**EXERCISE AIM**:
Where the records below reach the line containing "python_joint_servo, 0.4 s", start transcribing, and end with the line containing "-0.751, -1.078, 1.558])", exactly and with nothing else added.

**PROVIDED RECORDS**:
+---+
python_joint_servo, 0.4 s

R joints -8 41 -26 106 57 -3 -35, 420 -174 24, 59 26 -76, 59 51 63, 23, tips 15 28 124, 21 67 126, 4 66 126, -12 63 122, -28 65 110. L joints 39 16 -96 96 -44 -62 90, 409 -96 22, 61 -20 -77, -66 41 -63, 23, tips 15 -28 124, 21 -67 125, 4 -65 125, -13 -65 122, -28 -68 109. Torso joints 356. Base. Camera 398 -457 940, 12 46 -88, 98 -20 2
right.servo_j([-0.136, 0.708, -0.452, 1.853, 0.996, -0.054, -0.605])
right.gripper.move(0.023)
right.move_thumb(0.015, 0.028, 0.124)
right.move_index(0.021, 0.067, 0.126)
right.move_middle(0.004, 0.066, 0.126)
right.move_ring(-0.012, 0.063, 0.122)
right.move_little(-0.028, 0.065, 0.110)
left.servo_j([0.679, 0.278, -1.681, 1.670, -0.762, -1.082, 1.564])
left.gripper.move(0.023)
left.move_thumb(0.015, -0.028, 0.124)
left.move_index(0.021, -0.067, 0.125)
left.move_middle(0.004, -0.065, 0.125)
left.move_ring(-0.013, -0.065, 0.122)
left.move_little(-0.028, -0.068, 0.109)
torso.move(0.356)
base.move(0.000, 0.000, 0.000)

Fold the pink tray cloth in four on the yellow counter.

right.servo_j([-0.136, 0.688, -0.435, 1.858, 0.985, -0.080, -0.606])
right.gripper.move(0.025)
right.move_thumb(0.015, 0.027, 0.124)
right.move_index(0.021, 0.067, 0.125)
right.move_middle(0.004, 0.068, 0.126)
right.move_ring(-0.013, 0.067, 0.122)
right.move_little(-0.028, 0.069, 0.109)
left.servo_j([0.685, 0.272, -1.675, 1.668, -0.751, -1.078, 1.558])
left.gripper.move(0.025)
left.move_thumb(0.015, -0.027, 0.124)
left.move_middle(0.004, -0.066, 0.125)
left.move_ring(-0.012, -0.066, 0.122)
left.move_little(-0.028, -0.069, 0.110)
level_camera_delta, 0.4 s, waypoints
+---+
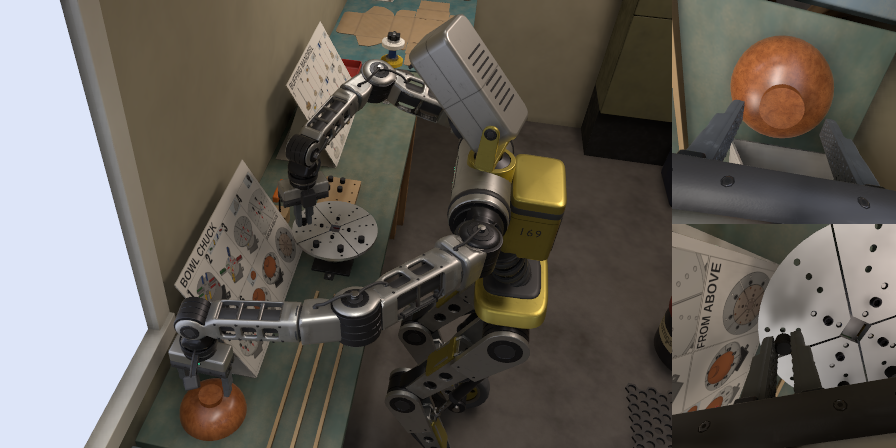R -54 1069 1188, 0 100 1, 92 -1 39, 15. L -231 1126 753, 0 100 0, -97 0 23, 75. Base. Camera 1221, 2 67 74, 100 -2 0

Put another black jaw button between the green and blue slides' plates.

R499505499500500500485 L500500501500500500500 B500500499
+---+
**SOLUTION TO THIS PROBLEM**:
python_joint_servo, 0.4 s

R joints -8 41 -26 106 57 -3 -35, 420 -174 24, 59 26 -76, 59 51 63, 23, tips 15 28 124, 21 67 126, 4 66 126, -12 63 122, -28 65 110. L joints 39 16 -96 96 -44 -62 90, 409 -96 22, 61 -20 -77, -66 41 -63, 23, tips 15 -28 124, 21 -67 125, 4 -65 125, -13 -65 122, -28 -68 109. Torso joints 356. Base. Camera 398 -457 940, 12 46 -88, 98 -20 2
right.servo_j([-0.136, 0.708, -0.452, 1.853, 0.996, -0.054, -0.605])
right.gripper.move(0.023)
right.move_thumb(0.015, 0.028, 0.124)
right.move_index(0.021, 0.067, 0.126)
right.move_middle(0.004, 0.066, 0.126)
right.move_ring(-0.012, 0.063, 0.122)
right.move_little(-0.028, 0.065, 0.110)
left.servo_j([0.679, 0.278, -1.681, 1.670, -0.762, -1.082, 1.564])
left.gripper.move(0.023)
left.move_thumb(0.015, -0.028, 0.124)
left.move_index(0.021, -0.067, 0.125)
left.move_middle(0.004, -0.065, 0.125)
left.move_ring(-0.013, -0.065, 0.122)
left.move_little(-0.028, -0.068, 0.109)
torso.move(0.356)
base.move(0.000, 0.000, 0.000)

Fold the pink tray cloth in four on the yellow counter.

right.servo_j([-0.136, 0.688, -0.435, 1.858, 0.985, -0.080, -0.606])
right.gripper.move(0.025)
right.move_thumb(0.015, 0.027, 0.124)
right.move_index(0.021, 0.067, 0.125)
right.move_middle(0.004, 0.068, 0.126)
right.move_ring(-0.013, 0.067, 0.122)
right.move_little(-0.028, 0.069, 0.109)
left.servo_j([0.685, 0.272, -1.675, 1.668, -0.751, -1.078, 1.558])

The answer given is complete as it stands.